---
title: "Tutorial on Data Sanity and Integrity Checks"
author: 
  - Menglu Liang$^1$, Huang Lin$^1$
  - $^1$University of Maryland, College Park, MD 20742 
date: '`r format(Sys.Date(), "%B %d, %Y")`'
output: rmarkdown::html_vignette
bibliography: bibliography.bib
vignette: >
  %\VignetteIndexEntry{Tutorial on Data Sanity and Integrity Checks}
  %\VignetteEngine{knitr::rmarkdown}
  \usepackage[utf8]{inputenc}
---

```{r setup, message = FALSE, warning = FALSE, comment = NA}
knitr::opts_chunk$set(warning = FALSE, comment = NA,
                      fig.width = 6.25, fig.height = 5)
library(ANCOMBC)
library(tidyverse)
```

# 1. Introduction

The `data_sanity_check` function performs essential validations on the input data to ensure its integrity before further processing.

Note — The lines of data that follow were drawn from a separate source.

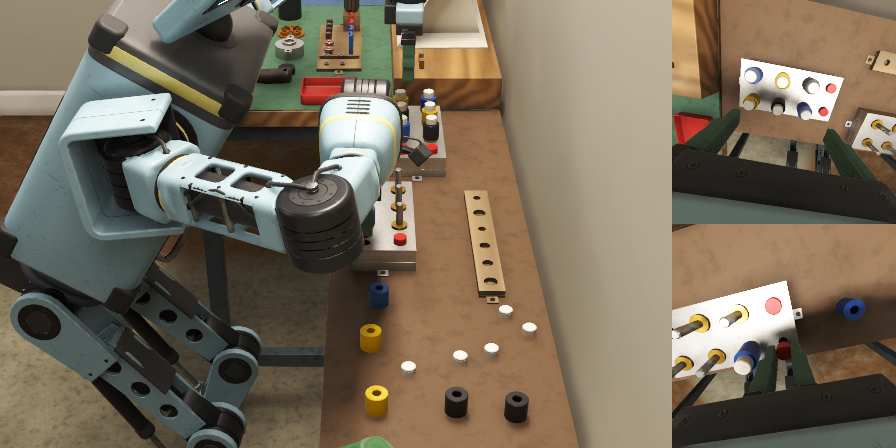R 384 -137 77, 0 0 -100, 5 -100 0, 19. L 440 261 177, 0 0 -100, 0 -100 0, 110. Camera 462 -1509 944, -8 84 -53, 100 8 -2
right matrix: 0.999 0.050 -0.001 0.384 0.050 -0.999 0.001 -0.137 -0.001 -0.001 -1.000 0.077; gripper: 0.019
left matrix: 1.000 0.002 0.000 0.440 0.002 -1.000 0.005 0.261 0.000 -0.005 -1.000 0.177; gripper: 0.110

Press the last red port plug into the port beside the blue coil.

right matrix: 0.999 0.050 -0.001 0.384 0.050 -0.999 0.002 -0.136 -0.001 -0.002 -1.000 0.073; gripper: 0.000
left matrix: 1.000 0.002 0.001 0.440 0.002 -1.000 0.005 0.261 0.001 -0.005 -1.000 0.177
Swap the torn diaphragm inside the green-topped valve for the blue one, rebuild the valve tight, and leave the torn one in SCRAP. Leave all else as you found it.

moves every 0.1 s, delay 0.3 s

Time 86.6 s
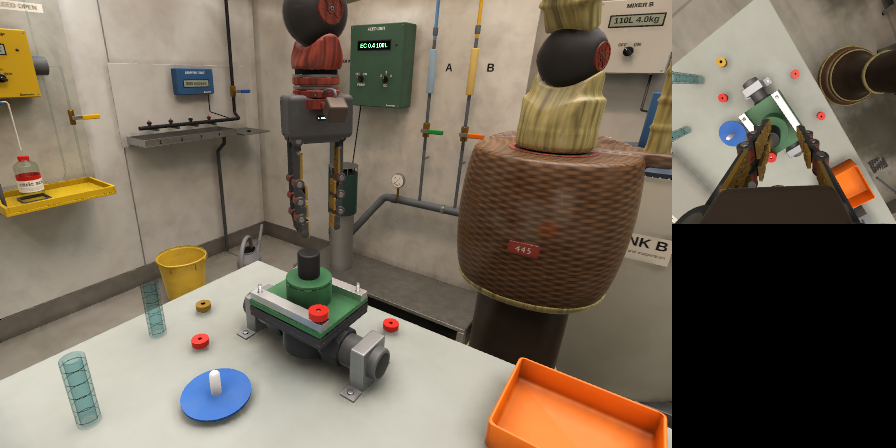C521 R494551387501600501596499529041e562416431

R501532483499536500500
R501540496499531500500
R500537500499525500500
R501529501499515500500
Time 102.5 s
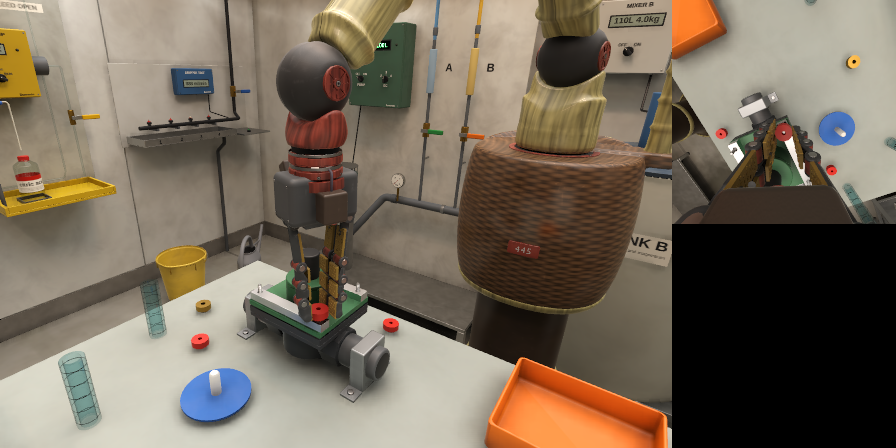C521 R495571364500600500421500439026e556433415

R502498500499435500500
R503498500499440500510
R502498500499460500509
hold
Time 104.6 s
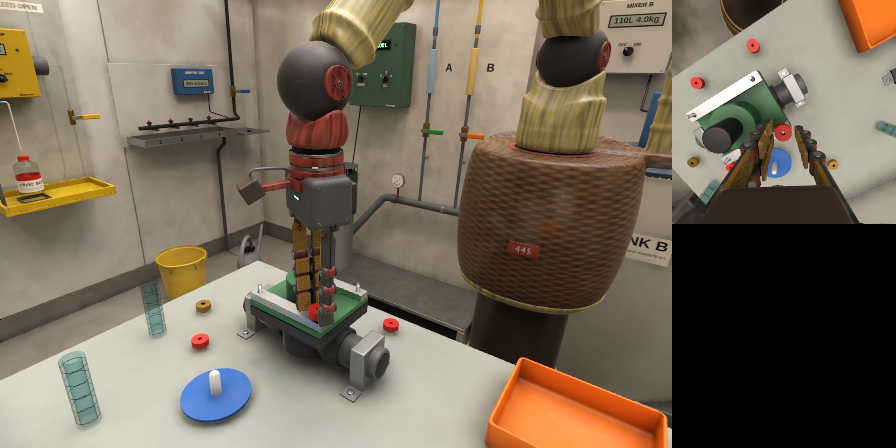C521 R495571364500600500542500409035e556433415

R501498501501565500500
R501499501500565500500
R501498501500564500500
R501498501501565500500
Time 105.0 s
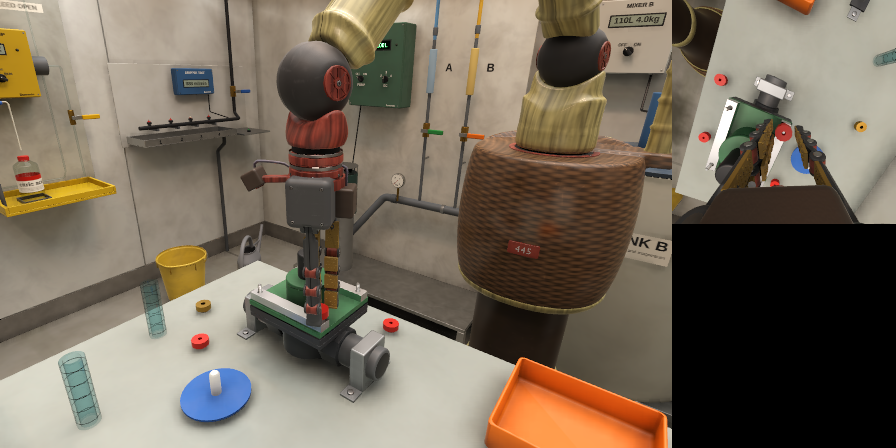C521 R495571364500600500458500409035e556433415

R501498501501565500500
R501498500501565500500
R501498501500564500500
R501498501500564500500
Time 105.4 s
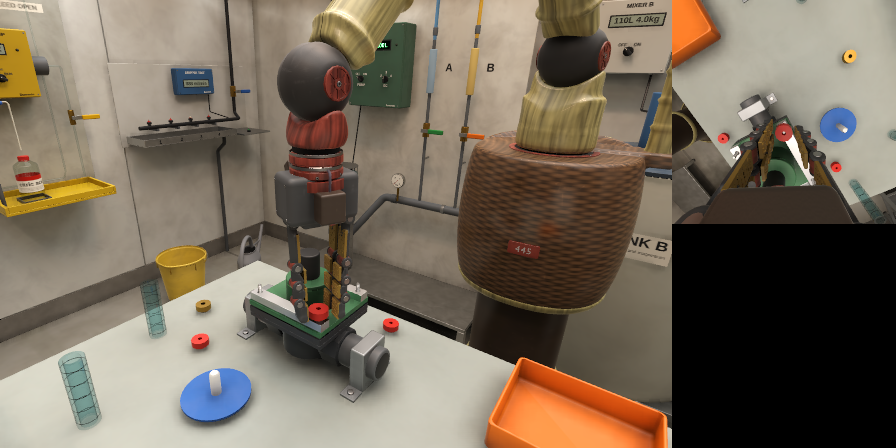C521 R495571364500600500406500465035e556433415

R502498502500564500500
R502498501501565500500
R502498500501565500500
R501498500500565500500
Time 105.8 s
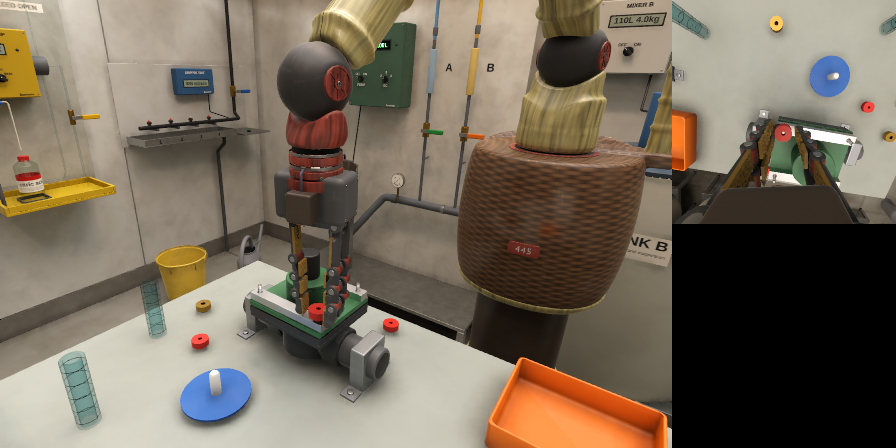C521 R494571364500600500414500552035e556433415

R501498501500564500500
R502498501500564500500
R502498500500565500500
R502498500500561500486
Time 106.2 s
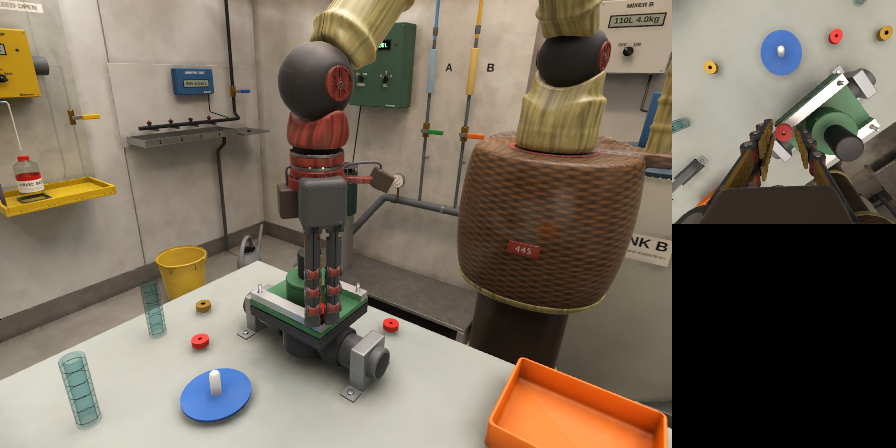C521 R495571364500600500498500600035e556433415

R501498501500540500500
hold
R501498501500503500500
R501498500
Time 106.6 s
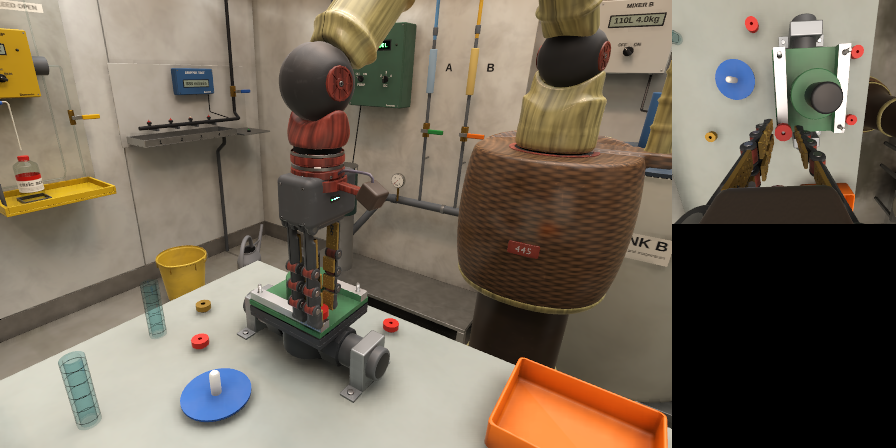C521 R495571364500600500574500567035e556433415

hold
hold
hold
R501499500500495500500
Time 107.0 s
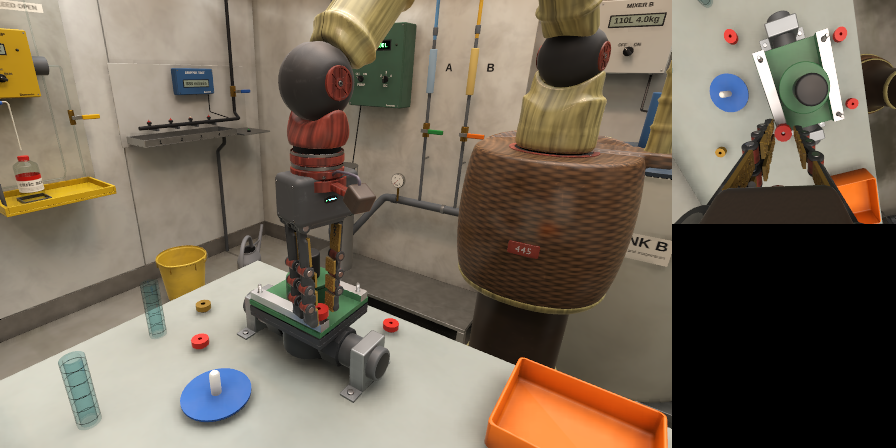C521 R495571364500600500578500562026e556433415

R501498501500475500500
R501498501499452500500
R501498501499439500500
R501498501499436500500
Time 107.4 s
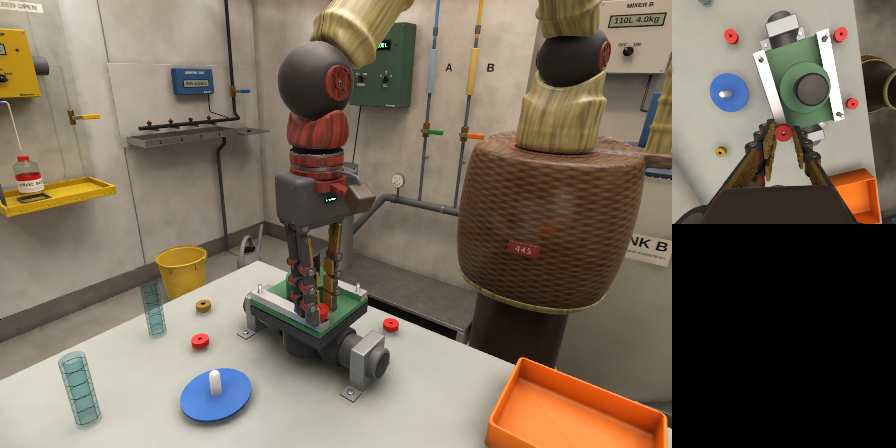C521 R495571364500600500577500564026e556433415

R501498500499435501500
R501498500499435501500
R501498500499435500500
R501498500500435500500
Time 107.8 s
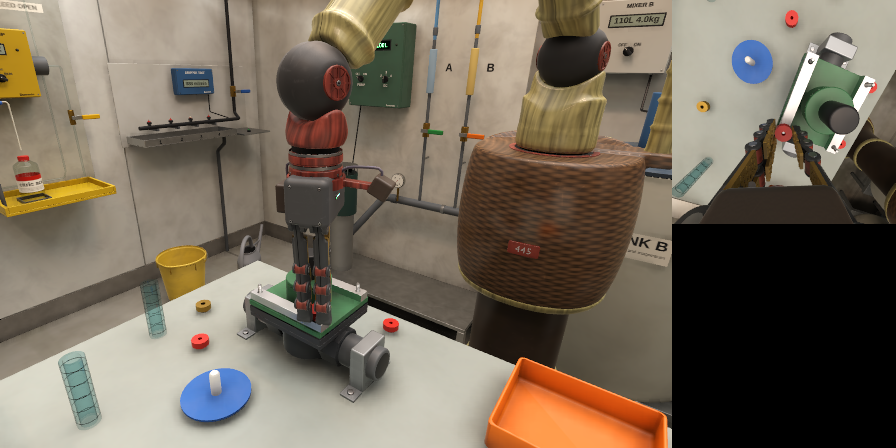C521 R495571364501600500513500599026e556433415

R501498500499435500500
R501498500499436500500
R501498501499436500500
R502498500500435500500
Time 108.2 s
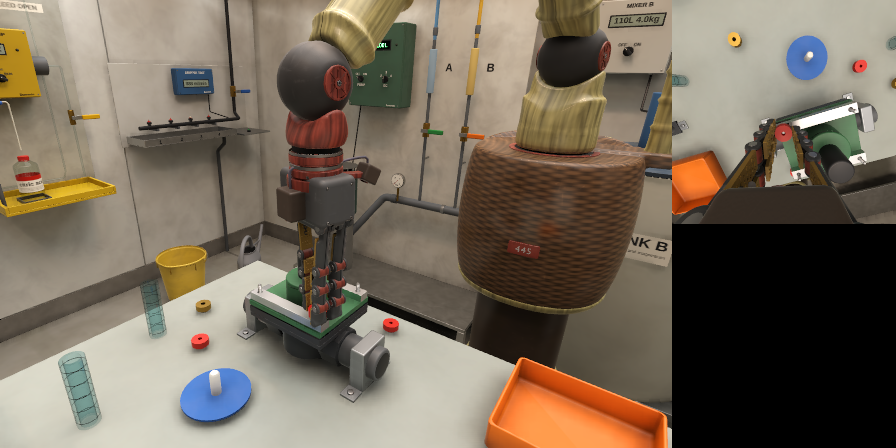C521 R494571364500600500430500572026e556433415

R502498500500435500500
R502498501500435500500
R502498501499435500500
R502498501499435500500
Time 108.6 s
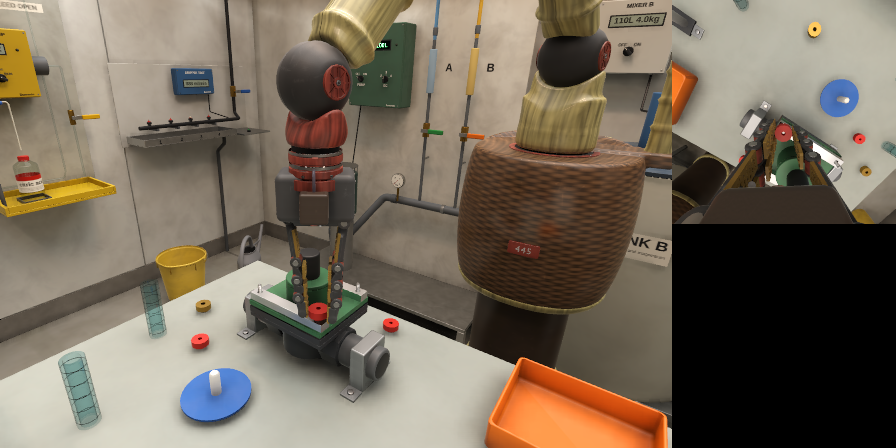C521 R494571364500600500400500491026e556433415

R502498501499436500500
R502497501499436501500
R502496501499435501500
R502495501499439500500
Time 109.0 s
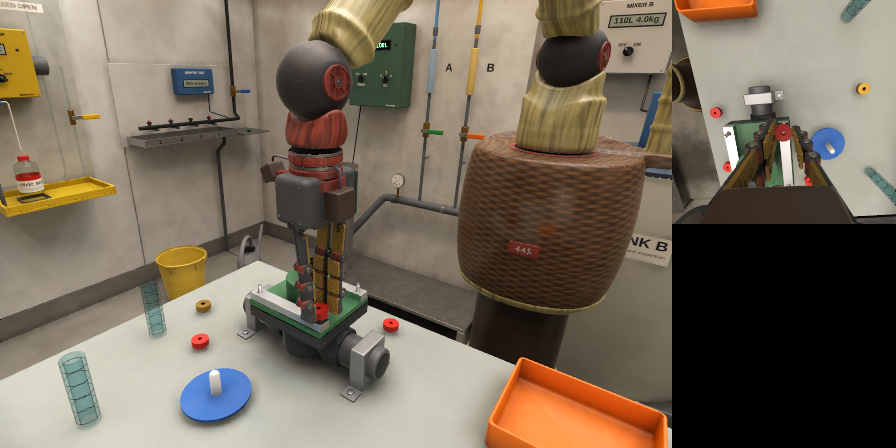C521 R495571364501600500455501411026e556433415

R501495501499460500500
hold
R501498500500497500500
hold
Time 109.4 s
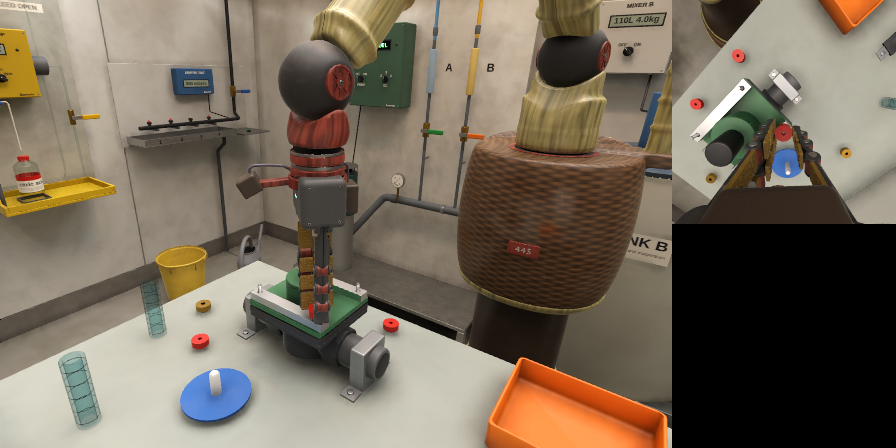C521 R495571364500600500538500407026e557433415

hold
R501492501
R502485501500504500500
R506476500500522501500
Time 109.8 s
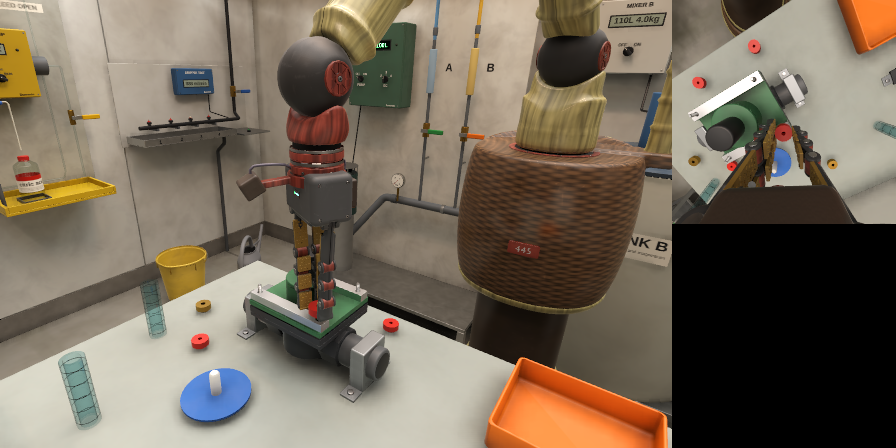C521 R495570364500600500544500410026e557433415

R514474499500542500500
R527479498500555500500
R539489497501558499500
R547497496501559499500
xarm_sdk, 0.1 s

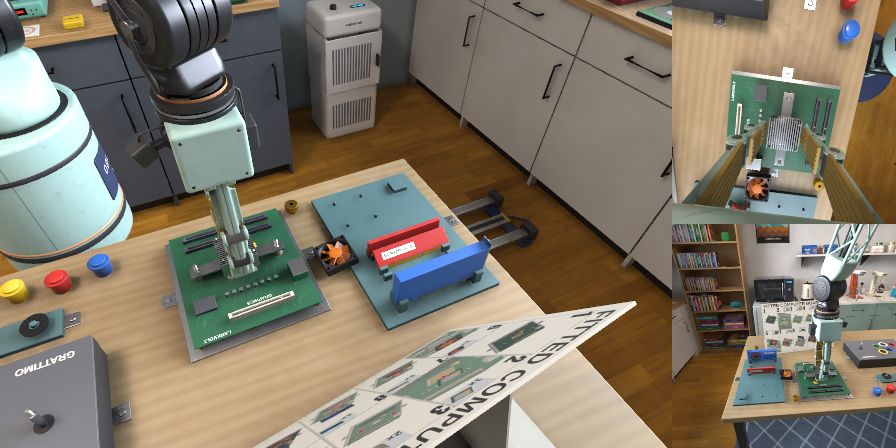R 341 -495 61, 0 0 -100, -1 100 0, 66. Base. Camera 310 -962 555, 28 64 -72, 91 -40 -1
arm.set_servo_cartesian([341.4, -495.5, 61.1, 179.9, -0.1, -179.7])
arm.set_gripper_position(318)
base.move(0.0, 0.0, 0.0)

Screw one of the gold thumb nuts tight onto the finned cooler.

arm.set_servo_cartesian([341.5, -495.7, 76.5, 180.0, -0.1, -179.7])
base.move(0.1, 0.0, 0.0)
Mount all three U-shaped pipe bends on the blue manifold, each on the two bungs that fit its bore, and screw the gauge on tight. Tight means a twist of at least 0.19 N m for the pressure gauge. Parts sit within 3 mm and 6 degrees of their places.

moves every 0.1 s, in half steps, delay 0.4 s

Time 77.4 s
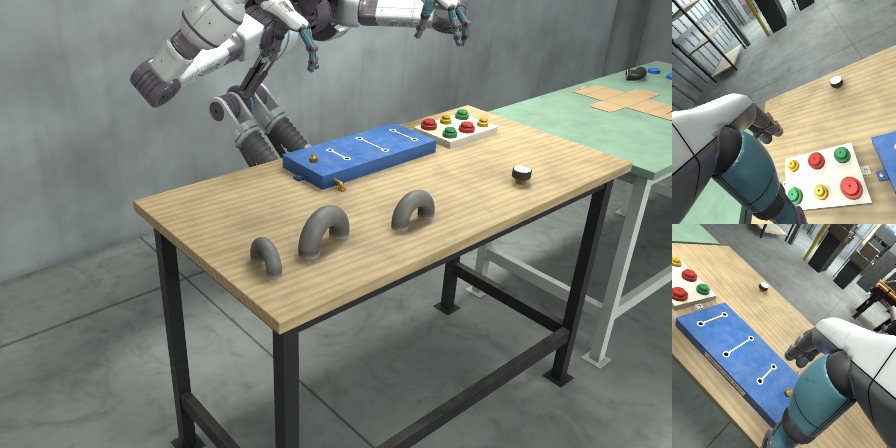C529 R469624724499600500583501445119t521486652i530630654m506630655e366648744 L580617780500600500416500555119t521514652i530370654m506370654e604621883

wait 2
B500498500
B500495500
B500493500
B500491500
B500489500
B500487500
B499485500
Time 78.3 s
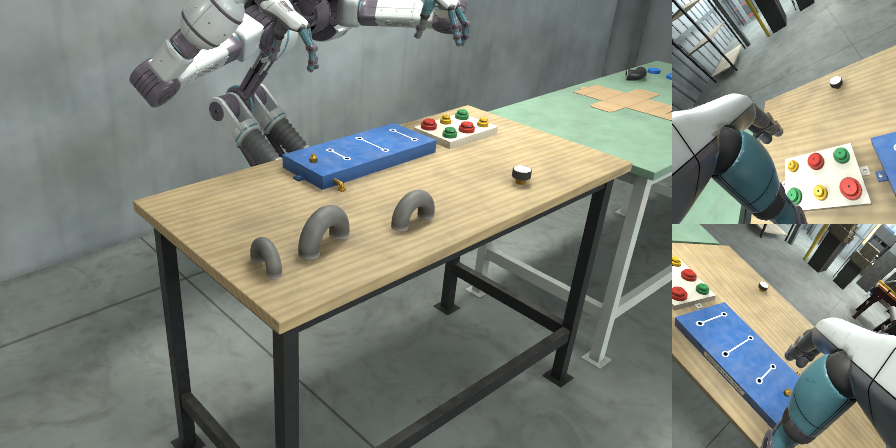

It verifies data types, confirms the structure of the input data, and checks for consistency between sample names in the metadata and the feature table, safeguarding against common data input errors.

# 2. Installation

Download package. 

```{r getPackage, eval=FALSE}
if (!requireNamespace("BiocManager", quietly = TRUE))
    install.packages("BiocManager")
BiocManager::install("ANCOMBC")
```

Load the package. 

```{r load, eval=FALSE}
library(ANCOMBC)
```

# 3. Examples

## 3.1 Import a `phyloseq` object

The HITChip Atlas dataset contains genus-level microbiota profiling with 
HITChip for 1006 western adults with no reported health complications, 
reported in [@lahti2014tipping]. The dataset is available via the 
microbiome R package [@lahti2017tools] in phyloseq [@mcmurdie2013phyloseq] 
format. 

```{r}
data(atlas1006, package = "microbiome")

atlas1006
```

List the taxonomic levels available for data aggregation.

```{r}
phyloseq::rank_names(atlas1006)
```

List the variables available in the sample metadata.

```{r}
colnames(microbiome::meta(atlas1006))
```

Data sanity and integrity check.

```{r}
# With `group` variable
check_results = data_sanity_check(data = atlas1006,
                                  tax_level = "Family",
                                  fix_formula = "age + sex + bmi_group",
                                  group = "bmi_group",
                                  struc_zero = TRUE,
                                  global = TRUE,
                                  verbose = TRUE)
```

```{r}
# Without `group` variable
check_results = data_sanity_check(data = atlas1006,
                                  tax_level = "Family",
                                  fix_formula = "age + sex + bmi_group",
                                  group = NULL,
                                  struc_zero = FALSE,
                                  global = FALSE,
                                  verbose = TRUE)
```

## 3.2 Import a `tse` object

```{r}
tse = mia::makeTreeSummarizedExperimentFromPhyloseq(atlas1006)
```

List the taxonomic levels available for data aggregation.

```{r}
mia::taxonomyRanks(tse)
```

List the variables available in the sample metadata.

```{r}
colnames(SummarizedExperiment::colData(tse))
```

Data sanity and integrity check.

```{r}
check_results = data_sanity_check(data = tse,
                                  assay_name = "counts",
                                  tax_level = "Family",
                                  fix_formula = "age + sex + bmi_group",
                                  group = "bmi_group",
                                  struc_zero = TRUE,
                                  global = TRUE,
                                  verbose = TRUE)
```

## 3.3 Import a `matrix` or `data.frame`

Both abundance data and sample metadata are required for this import method.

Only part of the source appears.